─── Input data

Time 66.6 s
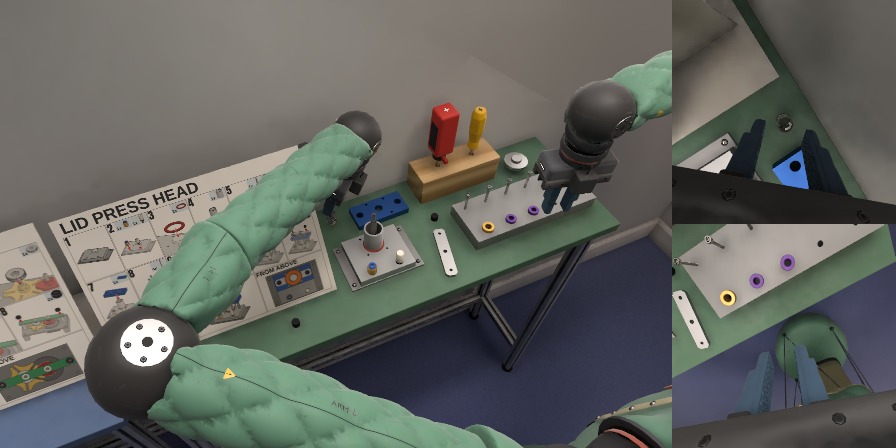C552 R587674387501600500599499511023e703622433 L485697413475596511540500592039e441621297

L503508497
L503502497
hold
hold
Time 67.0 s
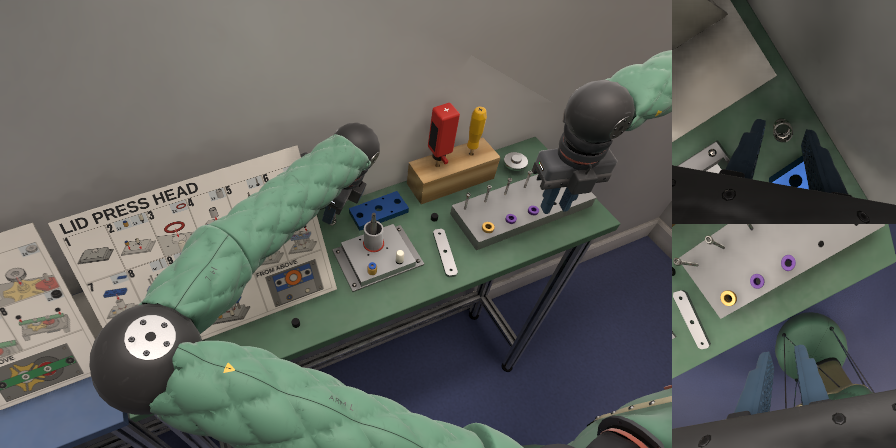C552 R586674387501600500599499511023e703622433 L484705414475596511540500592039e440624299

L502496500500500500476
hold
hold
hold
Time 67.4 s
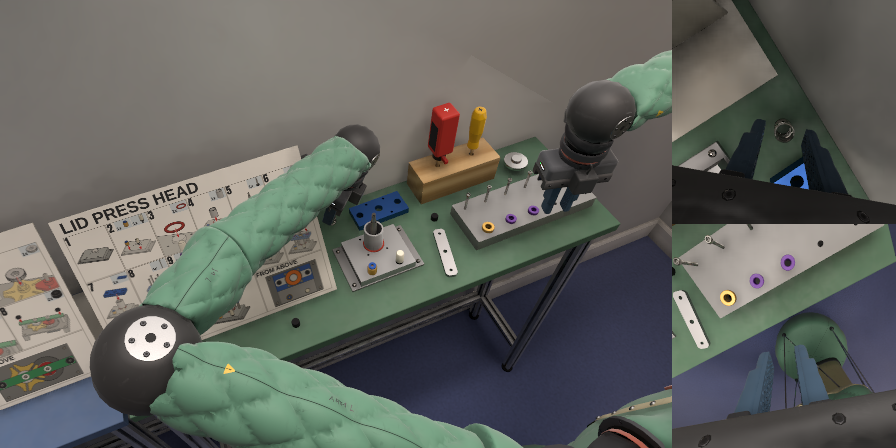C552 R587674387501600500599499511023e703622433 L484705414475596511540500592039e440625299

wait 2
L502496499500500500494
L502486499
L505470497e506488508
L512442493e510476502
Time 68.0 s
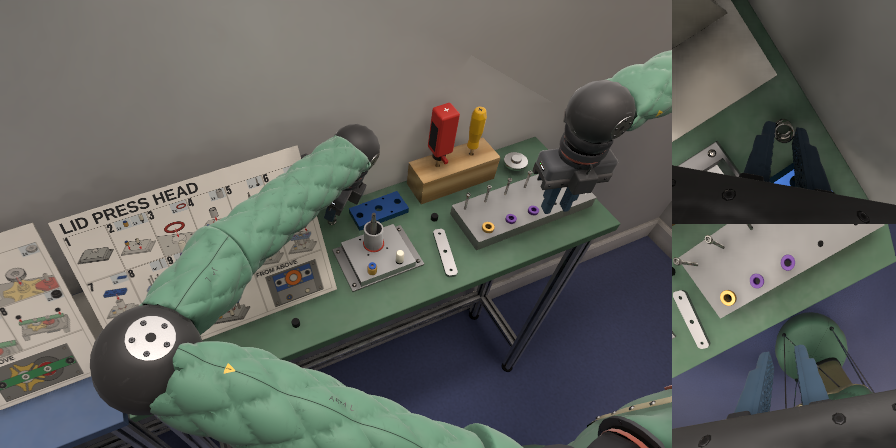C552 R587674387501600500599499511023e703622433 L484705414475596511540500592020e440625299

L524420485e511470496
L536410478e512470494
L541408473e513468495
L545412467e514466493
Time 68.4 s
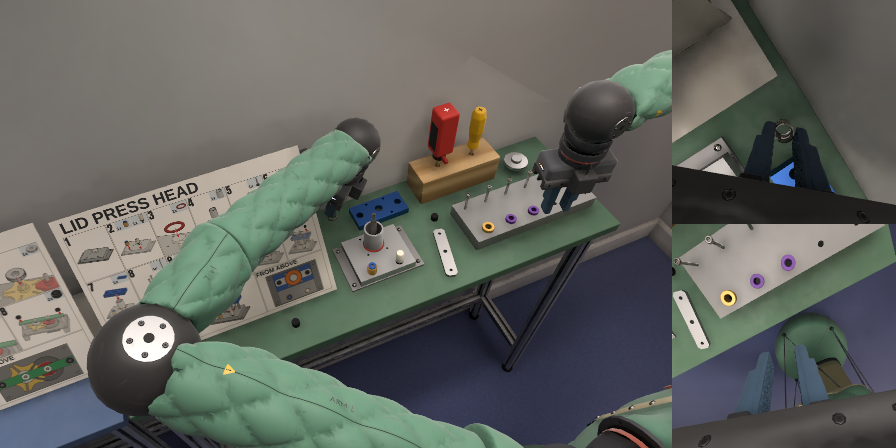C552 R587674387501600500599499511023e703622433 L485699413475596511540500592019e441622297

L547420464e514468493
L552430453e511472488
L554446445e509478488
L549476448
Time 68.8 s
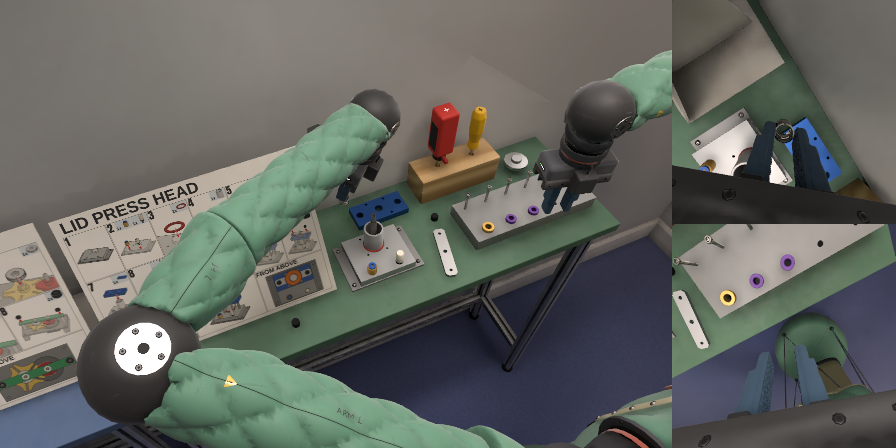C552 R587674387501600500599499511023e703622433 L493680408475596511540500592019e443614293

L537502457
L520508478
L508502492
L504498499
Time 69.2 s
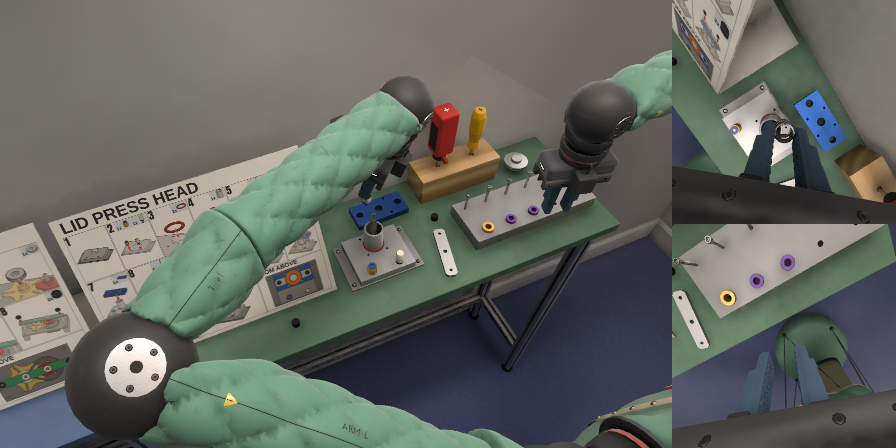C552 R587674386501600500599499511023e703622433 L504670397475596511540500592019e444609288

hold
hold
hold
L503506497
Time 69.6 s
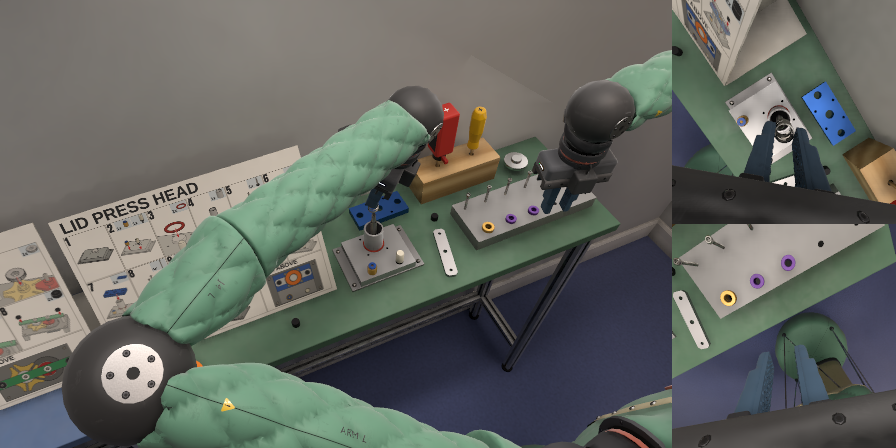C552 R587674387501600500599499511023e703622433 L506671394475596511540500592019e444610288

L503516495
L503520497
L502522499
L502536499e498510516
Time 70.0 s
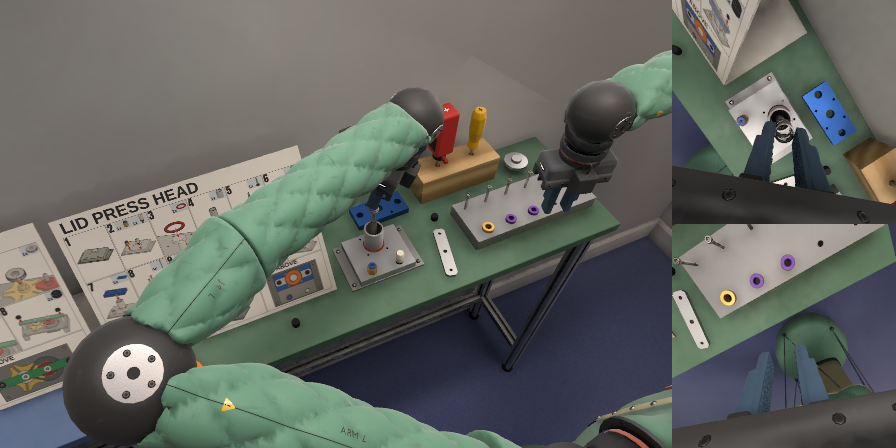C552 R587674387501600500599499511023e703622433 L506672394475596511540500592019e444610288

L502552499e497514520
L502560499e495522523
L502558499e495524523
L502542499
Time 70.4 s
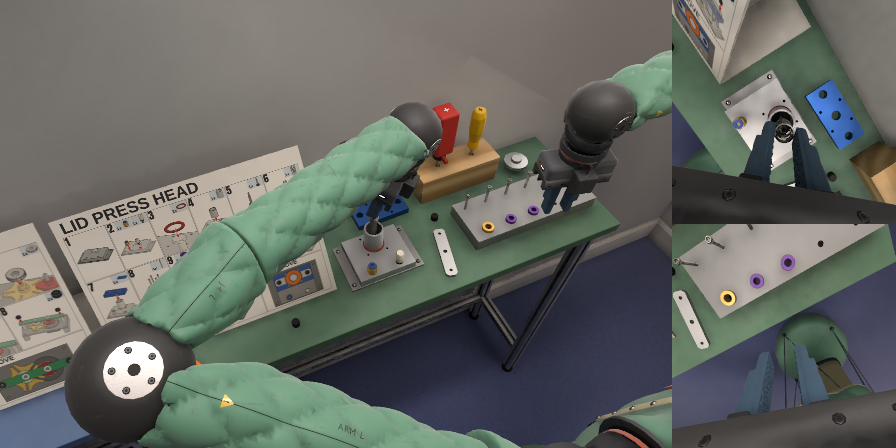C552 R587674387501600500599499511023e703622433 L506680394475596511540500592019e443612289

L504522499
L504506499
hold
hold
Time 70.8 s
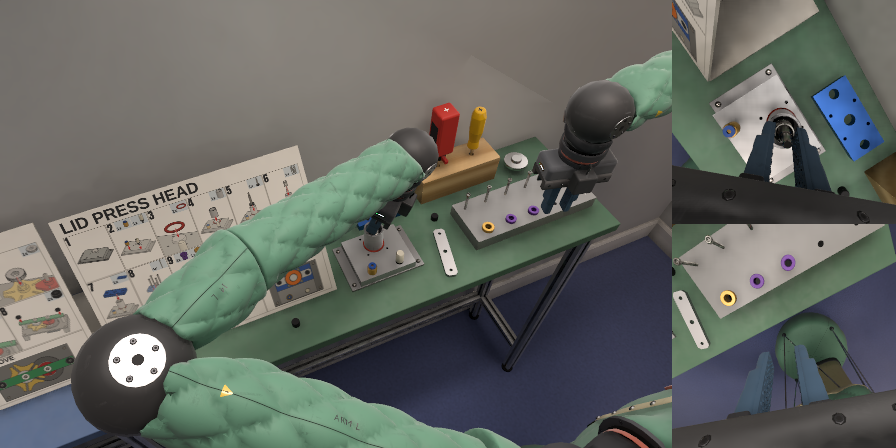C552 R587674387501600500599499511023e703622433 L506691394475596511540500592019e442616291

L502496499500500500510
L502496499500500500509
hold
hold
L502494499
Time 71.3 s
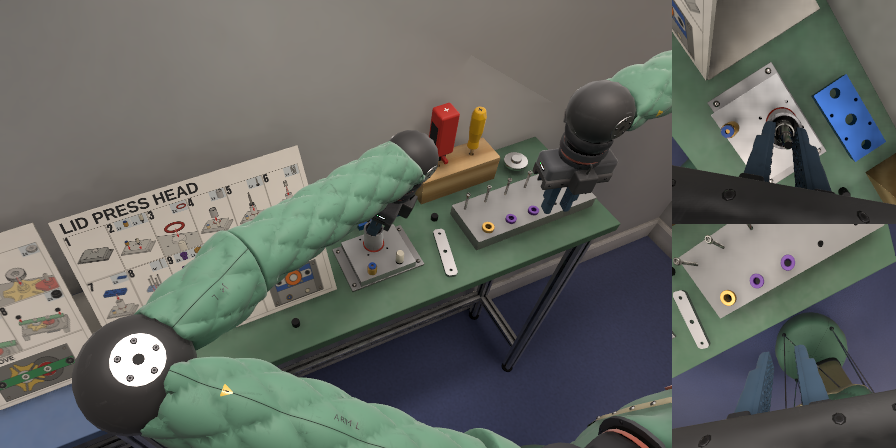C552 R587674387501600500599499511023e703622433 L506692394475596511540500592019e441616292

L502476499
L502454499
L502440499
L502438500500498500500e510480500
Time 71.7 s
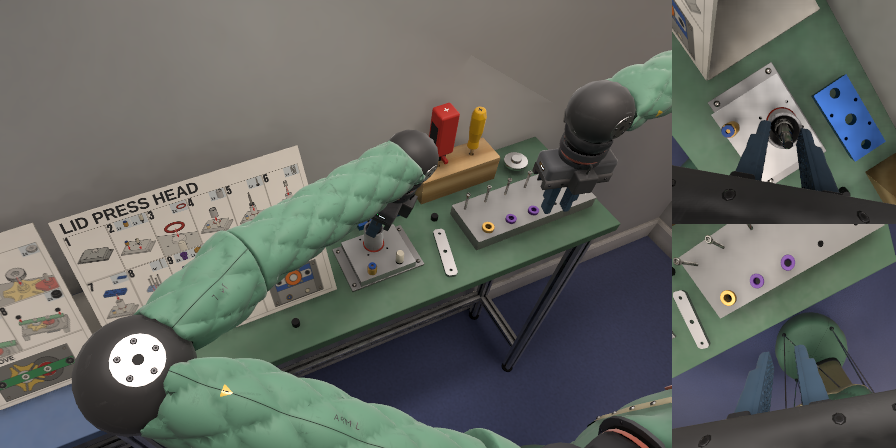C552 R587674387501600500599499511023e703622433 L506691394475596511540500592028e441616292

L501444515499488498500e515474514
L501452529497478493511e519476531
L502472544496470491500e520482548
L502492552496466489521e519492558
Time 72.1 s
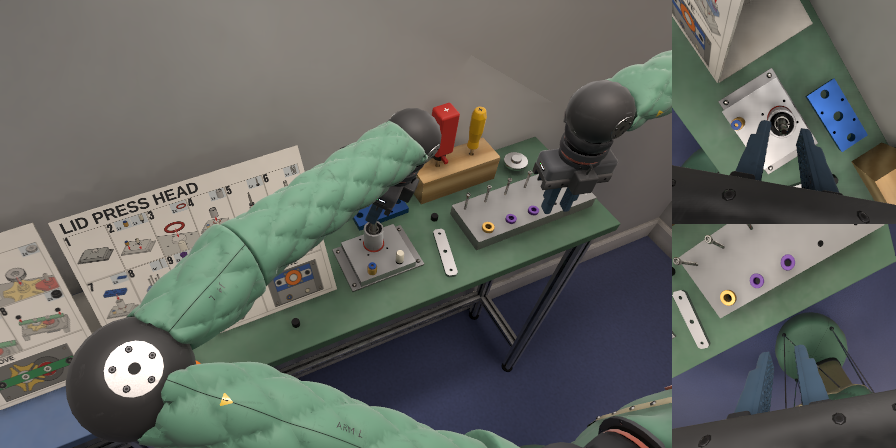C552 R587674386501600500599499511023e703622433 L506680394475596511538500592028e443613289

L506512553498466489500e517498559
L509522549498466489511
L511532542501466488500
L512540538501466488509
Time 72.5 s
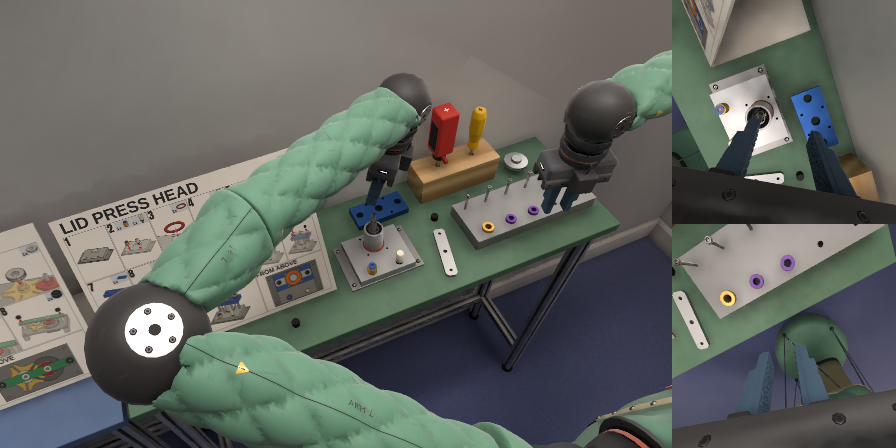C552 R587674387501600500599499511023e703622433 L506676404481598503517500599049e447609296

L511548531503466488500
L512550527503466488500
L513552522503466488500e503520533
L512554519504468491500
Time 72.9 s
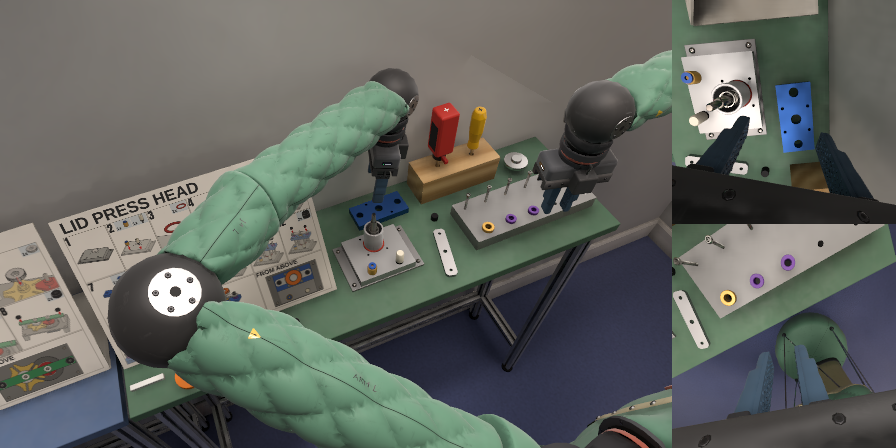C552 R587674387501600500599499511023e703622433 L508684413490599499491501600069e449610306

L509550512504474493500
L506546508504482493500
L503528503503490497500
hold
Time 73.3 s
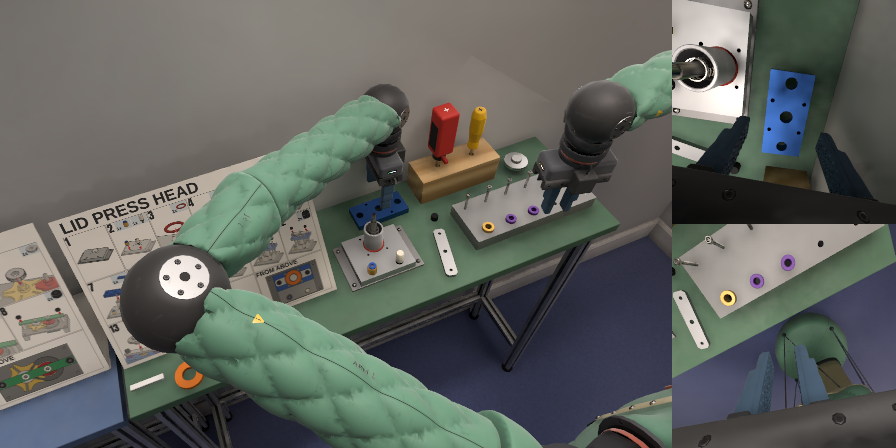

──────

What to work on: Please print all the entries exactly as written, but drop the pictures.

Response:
Time 66.6 s
C552 R587674387501600500599499511023e703622433 L485697413475596511540500592039e441621297

L503508497
L503502497
hold
hold
Time 67.0 s
C552 R586674387501600500599499511023e703622433 L484705414475596511540500592039e440624299

L502496500500500500476
hold
hold
hold
Time 67.4 s
C552 R587674387501600500599499511023e703622433 L484705414475596511540500592039e440625299

wait 2
L502496499500500500494
L502486499
L505470497e506488508
L512442493e510476502
Time 68.0 s
C552 R587674387501600500599499511023e703622433 L484705414475596511540500592020e440625299

L524420485e511470496
L536410478e512470494
L541408473e513468495
L545412467e514466493
Time 68.4 s
C552 R587674387501600500599499511023e703622433 L485699413475596511540500592019e441622297

L547420464e514468493
L552430453e511472488
L554446445e509478488
L549476448
Time 68.8 s
C552 R587674387501600500599499511023e703622433 L493680408475596511540500592019e443614293

L537502457
L520508478
L508502492
L504498499
Time 69.2 s
C552 R587674386501600500599499511023e703622433 L504670397475596511540500592019e444609288

hold
hold
hold
L503506497
Time 69.6 s
C552 R587674387501600500599499511023e703622433 L506671394475596511540500592019e444610288

L503516495
L503520497
L502522499
L502536499e498510516
Time 70.0 s
C552 R587674387501600500599499511023e703622433 L506672394475596511540500592019e444610288

L502552499e497514520
L502560499e495522523
L502558499e495524523
L502542499
Time 70.4 s
C552 R587674387501600500599499511023e703622433 L506680394475596511540500592019e443612289

L504522499
L504506499
hold
hold
Time 70.8 s
C552 R587674387501600500599499511023e703622433 L506691394475596511540500592019e442616291

L502496499500500500510
L502496499500500500509
hold
hold
L502494499
Time 71.3 s
C552 R587674387501600500599499511023e703622433 L506692394475596511540500592019e441616292

L502476499
L502454499
L502440499
L502438500500498500500e510480500
Time 71.7 s
C552 R587674387501600500599499511023e703622433 L506691394475596511540500592028e441616292

L501444515499488498500e515474514
L501452529497478493511e519476531
L502472544496470491500e520482548
L502492552496466489521e519492558
Time 72.1 s
C552 R587674386501600500599499511023e703622433 L506680394475596511538500592028e443613289

L506512553498466489500e517498559
L509522549498466489511
L511532542501466488500
L512540538501466488509
Time 72.5 s
C552 R587674387501600500599499511023e703622433 L506676404481598503517500599049e447609296

L511548531503466488500
L512550527503466488500
L513552522503466488500e503520533
L512554519504468491500
Time 72.9 s
C552 R587674387501600500599499511023e703622433 L508684413490599499491501600069e449610306

L509550512504474493500
L506546508504482493500
L503528503503490497500
hold
Time 73.3 s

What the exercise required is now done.